Principal Trevor Williams said the school became aware last month that children had bought shisha pens from a local market and were trying to leave class to use them.

"Since we made parents aware these implements are not allowed at school, there have been no reports of children using them," he said.

Also last month, Duncraig-based St Stephen’s School said senior students had been seen “vaping” on primary school grounds and warned they would be disciplined as if they’d been smoking.

Presbyterian Ladies' College head of middle school Sharon Anderson wrote in a newsletter on Friday that she had become aware of discussion about shisha pens at school.

"It would be a disappointment to know that girls are emulating smoking type behaviours," she wrote. Ms Anderson said while no shisha pens had been intercepted at school, Year 9 students had told teachers about the trend and she wanted to raise parents' awareness.

Anti-smoking lobbyist Mike Daube, who heads the Australian Council on Smoking and Health, said shisha pens carried the same risks as e-cigarettes and "absolutely" should not be used by children.

"They entail inhaling unknown and untested products, they are marketed as having assorted flavours that might be attractive to children and there is no quality control," Professor Daube said.
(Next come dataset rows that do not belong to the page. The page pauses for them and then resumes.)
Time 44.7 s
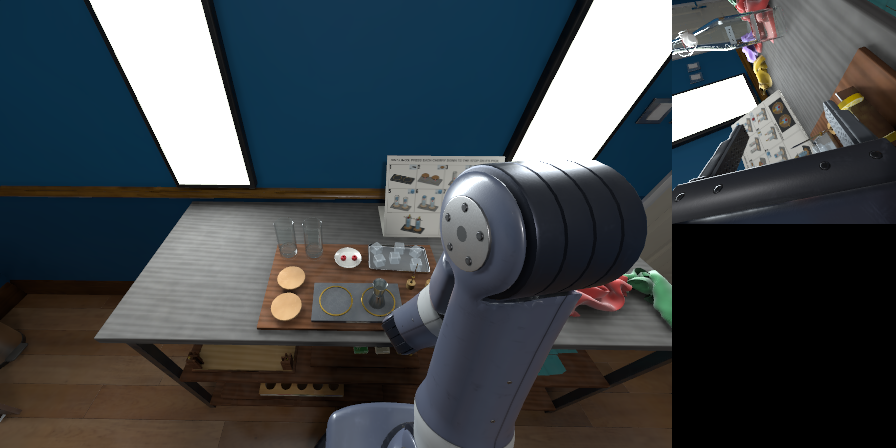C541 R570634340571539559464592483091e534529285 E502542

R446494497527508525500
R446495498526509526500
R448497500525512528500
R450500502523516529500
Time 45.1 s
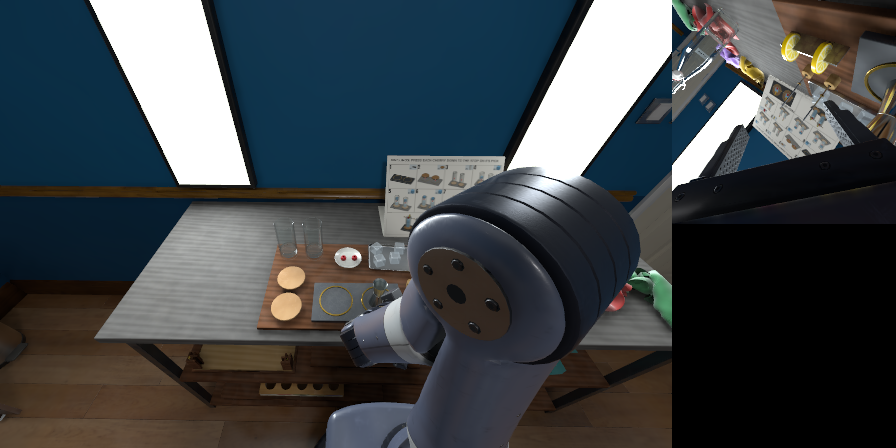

He added that there was concern in the US that children's use of e-cigarettes had trebled in the past three years.

"In Australia we now have the lowest smoking prevalence in the world in developed countries, and 95 per cent of school students haven't tried smoking," he said.

"The last thing we need is a new product that will undoubtedly bring health risks and will help to renormalise smoking."

Cancer Council WA director of education and research Terry Slevin said the pens were "training wheels" for smoking.